Robert M Kaplan is a forensic psychiatrist and historian of psychiatry. He has written biographies of the Melbourne psychiatrist Reg Ellery and New Zealand psychiatrist Mary Barkas
For those who care deeply about the profession and its goal to treat genuinely debilitating conditions, the state of the profession is cause for deep dismay. Needed is nothing less than a thorough review of the framework in which psychiatry operates, plus a clear plan for its future.
Psychiatry, it must be said, is at an all-time low, the culmination of a steady slide since the Eighties. Its practitioners have little to be excited about, and that hardly does much for patients. If we look back on history – something about which psychiatry is notoriously lax – the closest analogy would be the Thirties, when there were a number of biological treatments but, in truth, they were hardly successful cures (ECT was a notable exception). Cynicism ruled supreme until the Fifties, when a golden age of psychopharmacology started.
Several issues can be indicted for the current desuetude. The first is the Diagnostic & Statistical Manual of the American Psychiatric Association (DSM) which, in the eyes of some critics, has become the Mein Kampf of the discipline. Started, like so many things that go wrong, with the best of intentions, it has given the world an American-based classification of ‘disorders’ (no one is allowed to have a disease or illness now) derived from in-house committees subject to intense political, social and personality processes. The result has not been pretty.
Conditions that were determined by 150 years of careful psychiatric observation have been put through a bureaucratic grinder that killed off paraphrenia and Asperger’s syndrome, seriously messed up depression and inflicted such etymological nightmares as Late Luteal Phase Dysphoria Disorder (aka premenstrual syndrome). By putting everything in a neat pocket manual and providing a tick-box list for every disorder, the DSM made instant diagnosis a reality for professionals, if not the less skilled who wanted to get in on the mental health business. So much for the lengthy and careful psychiatric examination! Add to all this the appetite of a voracious legal profession for new “conditions” that might provide pretexts to sue and, with one thing and another, we are where we are today.
Then there are the drugs. It seems, a new product is launched on the market every day, judging by the journal ads, the glossy flyers in the mail and the bevvies of pert and perky sales reps who come calling with their latest brochures. The problem is that the new drugs are all variations on a theme. Antidepressants, antipsychotics and sedatives have not changed for decades; the only real difference is in the side effects.
A particularly egregious practice is the use of the so-called “atypical antipsychotics” as a kind of psychiatric penicillin. They are prescribed now for just about any disorder, regardless what other drugs are used. Their effect is to produce an emotional flattening. This can be considered something of an improvement, but hardly a cure. Add to this the most spectacular side effect is weight gain, turning skeletal figures into Michelin men and women in a few weeks. Journals are full of articles about the metabolic syndrome produced by these drugs.

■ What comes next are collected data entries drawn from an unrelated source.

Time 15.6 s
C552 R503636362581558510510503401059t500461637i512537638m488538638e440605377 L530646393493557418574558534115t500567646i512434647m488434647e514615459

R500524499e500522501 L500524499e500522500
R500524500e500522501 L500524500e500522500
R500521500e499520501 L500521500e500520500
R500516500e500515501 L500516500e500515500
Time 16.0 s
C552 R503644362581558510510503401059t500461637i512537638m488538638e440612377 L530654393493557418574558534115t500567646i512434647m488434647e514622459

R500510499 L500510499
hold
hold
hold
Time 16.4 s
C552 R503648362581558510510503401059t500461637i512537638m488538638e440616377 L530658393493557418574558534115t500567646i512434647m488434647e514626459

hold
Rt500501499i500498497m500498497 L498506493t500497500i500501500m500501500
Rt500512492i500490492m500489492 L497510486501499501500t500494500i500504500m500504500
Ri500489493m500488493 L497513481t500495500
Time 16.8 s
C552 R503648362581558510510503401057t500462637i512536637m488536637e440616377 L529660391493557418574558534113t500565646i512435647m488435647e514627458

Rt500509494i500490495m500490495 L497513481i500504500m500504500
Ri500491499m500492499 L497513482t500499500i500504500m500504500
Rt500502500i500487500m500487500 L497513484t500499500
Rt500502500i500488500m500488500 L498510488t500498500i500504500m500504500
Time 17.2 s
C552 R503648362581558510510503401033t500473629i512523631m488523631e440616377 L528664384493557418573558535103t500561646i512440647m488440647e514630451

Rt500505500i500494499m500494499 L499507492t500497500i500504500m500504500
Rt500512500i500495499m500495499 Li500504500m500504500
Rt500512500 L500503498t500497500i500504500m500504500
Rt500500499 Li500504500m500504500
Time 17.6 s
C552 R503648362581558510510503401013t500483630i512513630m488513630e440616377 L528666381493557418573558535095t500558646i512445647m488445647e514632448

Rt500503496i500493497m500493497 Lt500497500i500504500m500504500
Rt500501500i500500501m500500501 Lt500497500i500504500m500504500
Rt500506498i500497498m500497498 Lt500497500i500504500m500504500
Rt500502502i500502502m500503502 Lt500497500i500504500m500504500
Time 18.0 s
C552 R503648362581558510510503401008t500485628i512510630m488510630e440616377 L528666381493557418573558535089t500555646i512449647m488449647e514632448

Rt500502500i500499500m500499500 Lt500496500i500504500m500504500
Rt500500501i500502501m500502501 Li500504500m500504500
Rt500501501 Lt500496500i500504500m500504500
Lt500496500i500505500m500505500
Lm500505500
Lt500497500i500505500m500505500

It cannot be said that the public image of psychiatry is in the ascent. The disclosure that some prominent researchers have their hands deeply in the drug companies’ pockets is less than a good look. Add to this that psychiatry’s mandate – its exclusive control of the designated illnesses – is fragmenting to an unprecedented degree. There have always been turf wars with neurology and psychology, but they were but kindergarten squabbles compared with the present situation. Witness the disparate agencies which have not just a foot, but an arm and a leg, in invading (and, in the process, facilitating) the raging epidemics of autism and attention deficit/hyperactivity disorder ADHD (another user-friendly acronym that says as much as its hides). The best example is the widespread use of stimulant drugs to control behaviour in children. Add to that all the adult cases and you get some idea of the mess. Future generations will not thank us for this unwanted legacy.